National Nuclear Security Administration: Additional Actions Needed to Collect Common Financial Data, Jan 31, 2019

This post first appeared on GAO Reports. Read the original article.

What GAO Found

The National Nuclear Security Administration (NNSA)—a semiautonomous agency within the Department of Energy (DOE)—and Consolidated Nuclear Security, LLC (CNS)—the management and operating (M&O) contractor for the Y-12 National Security Complex (Y-12) in Tennessee and the Pantex Plant (Pantex) in Texas—implemented a consolidated business system for the two sites. CNS, NNSA, and DOE generally followed DOE guidance as well as leading project management and information technology investment practices for three areas of project management that may be useful in identifying problems that can arise after a system is implemented. Specifically, they (1) developed required plans and documents to support critical decisions on information technology projects, (2) generally followed leading practices for risk management, and (3) initiated a review by the investment review board during the system’s operations and maintenance phase.

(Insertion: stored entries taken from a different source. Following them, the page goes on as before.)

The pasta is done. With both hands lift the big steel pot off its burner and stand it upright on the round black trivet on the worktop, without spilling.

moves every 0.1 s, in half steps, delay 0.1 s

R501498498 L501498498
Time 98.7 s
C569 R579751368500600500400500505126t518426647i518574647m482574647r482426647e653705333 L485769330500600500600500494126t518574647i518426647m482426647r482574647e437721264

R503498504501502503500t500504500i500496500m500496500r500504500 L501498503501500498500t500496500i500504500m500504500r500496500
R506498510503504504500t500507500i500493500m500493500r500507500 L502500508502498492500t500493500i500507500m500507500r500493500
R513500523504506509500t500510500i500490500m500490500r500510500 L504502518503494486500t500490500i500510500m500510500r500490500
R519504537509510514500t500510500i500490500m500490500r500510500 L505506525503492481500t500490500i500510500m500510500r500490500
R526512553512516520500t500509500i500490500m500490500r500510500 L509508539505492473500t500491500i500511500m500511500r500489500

With regard to NNSA’s broader effort to implement common financial reporting across its eight sites, GAO found that NNSA’s progress on seven key implementation steps has varied (see table). For example, NNSA is not pursuing an important step to implement a common work breakdown structure—a method of dividing a project into successive levels of detail—as required by the National Defense Authorization Act for Fiscal Year 2017 (the act). All of NNSA’s program offices had not accepted a common work breakdown structure, in part because program office leaders do not agree one is needed. According to GAO leading practices, not doing so causes difficulty in comparing costs across programs and contractors, which is the purpose of common financial reporting. Without pursuing this approach, the effort may not result in reliable, enterprise-wide financial data that meets the needs of Congress and improves NNSA’s ability to report the total costs of its programs.

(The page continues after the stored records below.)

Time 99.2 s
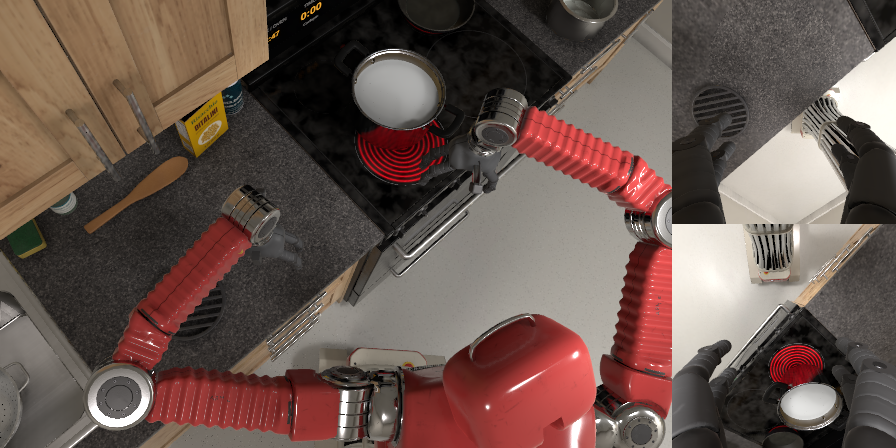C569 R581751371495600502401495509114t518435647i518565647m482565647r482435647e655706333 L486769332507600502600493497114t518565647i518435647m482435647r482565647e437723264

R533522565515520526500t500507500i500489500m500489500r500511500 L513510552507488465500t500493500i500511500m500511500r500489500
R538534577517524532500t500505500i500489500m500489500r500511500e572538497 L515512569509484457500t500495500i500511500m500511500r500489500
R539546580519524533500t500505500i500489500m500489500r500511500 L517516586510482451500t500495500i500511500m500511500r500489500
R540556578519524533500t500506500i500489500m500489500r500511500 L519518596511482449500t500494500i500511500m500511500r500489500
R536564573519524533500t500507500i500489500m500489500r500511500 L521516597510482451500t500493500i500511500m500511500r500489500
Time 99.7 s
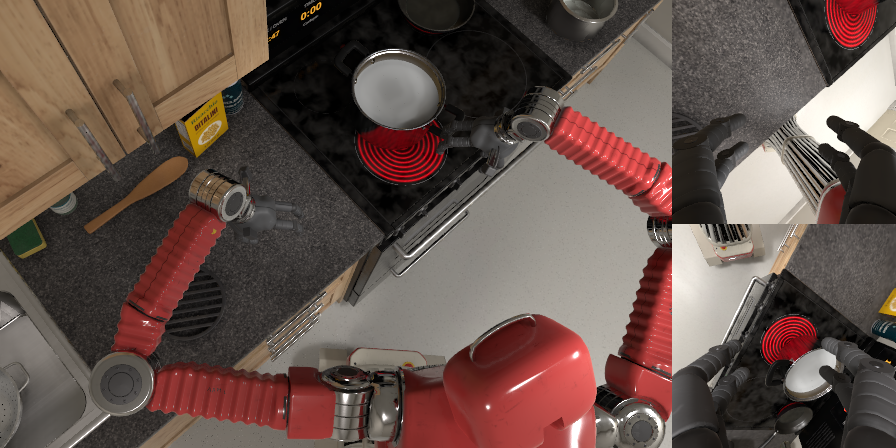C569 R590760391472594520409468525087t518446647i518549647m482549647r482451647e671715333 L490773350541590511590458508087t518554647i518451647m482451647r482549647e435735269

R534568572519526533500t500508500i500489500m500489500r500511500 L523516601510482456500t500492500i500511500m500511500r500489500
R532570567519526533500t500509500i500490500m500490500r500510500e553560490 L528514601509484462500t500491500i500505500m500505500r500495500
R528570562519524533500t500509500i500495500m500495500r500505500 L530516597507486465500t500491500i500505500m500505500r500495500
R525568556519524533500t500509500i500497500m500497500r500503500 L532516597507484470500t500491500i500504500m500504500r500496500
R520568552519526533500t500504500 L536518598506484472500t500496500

NNSA Progress toward Implementing Common Financial Reporting, as of December 2018



Identify an approach and develop a tool


Develop a policy

Not yet completed

Establish common cost elements and definitions


Identify and report costs for programs of record and base capabilities

Not yet completed

Implement a common work breakdown structure

Not pursuing

Collect financial data from M&O contractors

Not yet completed

Publish and analyze data

Not yet completed

Source: GAO analysis of NNSA documents and interviews with NNSA officials.| GAO-19-101

In addition, NNSA generally has not followed six project management leading practices, including one that emphasizes the importance of collecting and documenting stakeholder requirements to define project scope. NNSA officials said the act included the basic requirements and project scope, and therefore stakeholders only needed to provide input on how to meet requirements in the act rather than identify their own; this input was not documented. However, the act did not provide specific or detailed requirements. Without collecting and documenting stakeholder requirements, NNSA will not have assurances that data will meet stakeholder needs, which could limit the effectiveness of the effort.

Why GAO Did This Study

GAO has identified challenges in determining and comparing costs across NNSA’s eight sites. Congress needs this information to carry out its oversight responsibilities and make budgetary decisions. The National Defense Authorization Act for Fiscal Year 2017 required NNSA to implement a common financial reporting system across all sites. Separately, in 2013, NNSA awarded a single M&O contract for the Y-12 and Pantex sites, which included a requirement to consolidate the two sites’ business systems.

An explanatory statement accompanying the act included a provision for GAO to review the agency’s progress. This report examines (1) the status of the effort to consolidate the business systems at Y-12 and Pantex and the extent to which CNS and NNSA followed guidance and leading practices, and (2) the steps NNSA has taken in implementing common financial reporting across all eight sites and the extent to which this effort follows leading practices. GAO reviewed documentation for both efforts and compared it with leading practices, and interviewed NNSA officials and M&O contractors.

What GAO Recommends

GAO is making seven recommendations, including that NNSA should implement a common work breakdown structure and should follow leading practices to collect and document requirements to define project scope. NNSA generally agreed with six recommendations and neither agreed nor disagreed with one. GAO maintains that the recommendations are valid.